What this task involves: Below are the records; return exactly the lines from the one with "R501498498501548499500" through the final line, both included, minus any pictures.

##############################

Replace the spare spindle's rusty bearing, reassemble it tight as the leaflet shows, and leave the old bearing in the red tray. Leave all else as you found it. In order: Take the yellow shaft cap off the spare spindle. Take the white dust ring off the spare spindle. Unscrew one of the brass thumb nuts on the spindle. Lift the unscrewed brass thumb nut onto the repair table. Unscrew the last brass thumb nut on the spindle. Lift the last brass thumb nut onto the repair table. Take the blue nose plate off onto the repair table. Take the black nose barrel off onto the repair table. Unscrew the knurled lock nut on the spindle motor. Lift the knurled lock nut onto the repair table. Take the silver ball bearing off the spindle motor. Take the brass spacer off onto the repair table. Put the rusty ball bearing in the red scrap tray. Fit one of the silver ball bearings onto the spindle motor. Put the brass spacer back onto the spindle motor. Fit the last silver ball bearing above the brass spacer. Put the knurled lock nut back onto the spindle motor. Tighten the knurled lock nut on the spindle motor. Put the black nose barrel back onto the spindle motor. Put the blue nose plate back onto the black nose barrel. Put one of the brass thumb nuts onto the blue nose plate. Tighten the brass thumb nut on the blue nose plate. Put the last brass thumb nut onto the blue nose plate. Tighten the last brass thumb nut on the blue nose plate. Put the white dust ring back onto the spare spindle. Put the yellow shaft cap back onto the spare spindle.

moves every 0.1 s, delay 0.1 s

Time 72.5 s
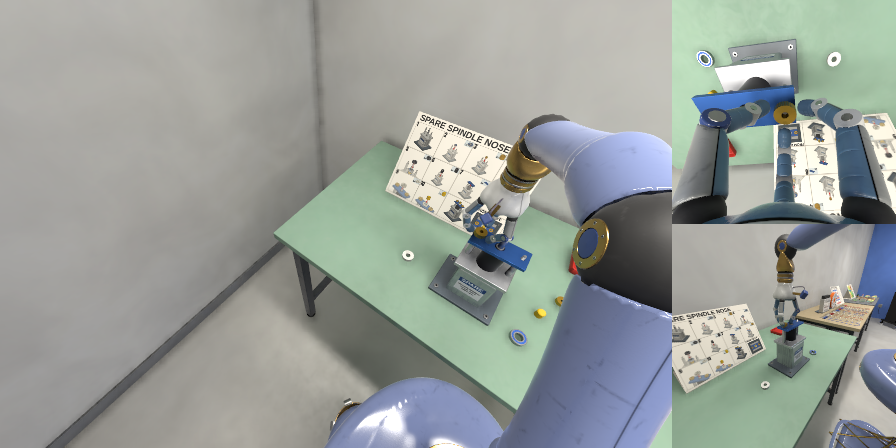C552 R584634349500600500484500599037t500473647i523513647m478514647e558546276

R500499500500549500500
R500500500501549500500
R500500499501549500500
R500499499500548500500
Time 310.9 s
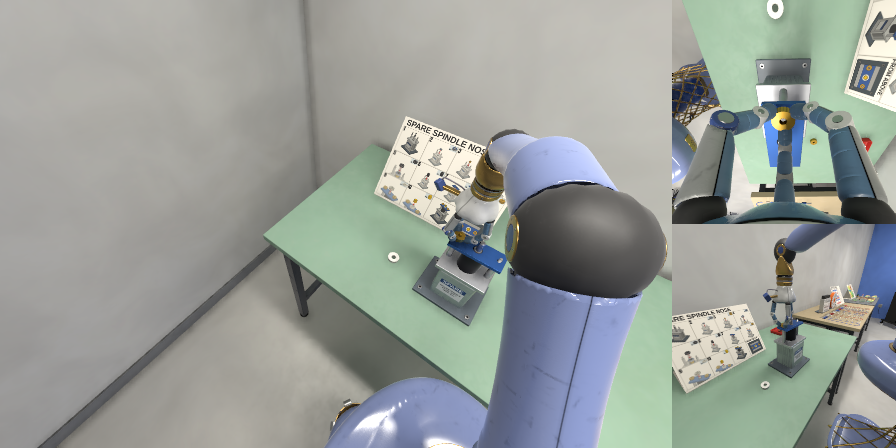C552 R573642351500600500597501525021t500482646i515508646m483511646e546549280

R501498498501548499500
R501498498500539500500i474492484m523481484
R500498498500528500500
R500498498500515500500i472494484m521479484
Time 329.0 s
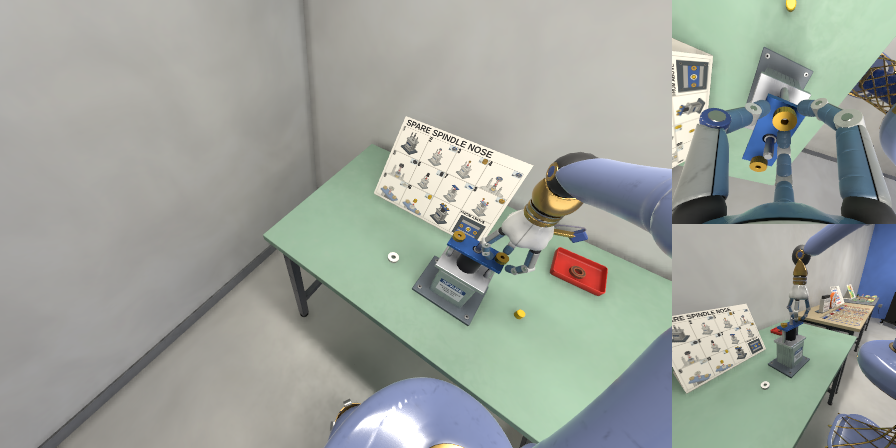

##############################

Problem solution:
R501498498501548499500
R501498498500539500500i474492484m523481484
R500498498500528500500
R500498498500515500500i472494484m521479484
Time 329.0 s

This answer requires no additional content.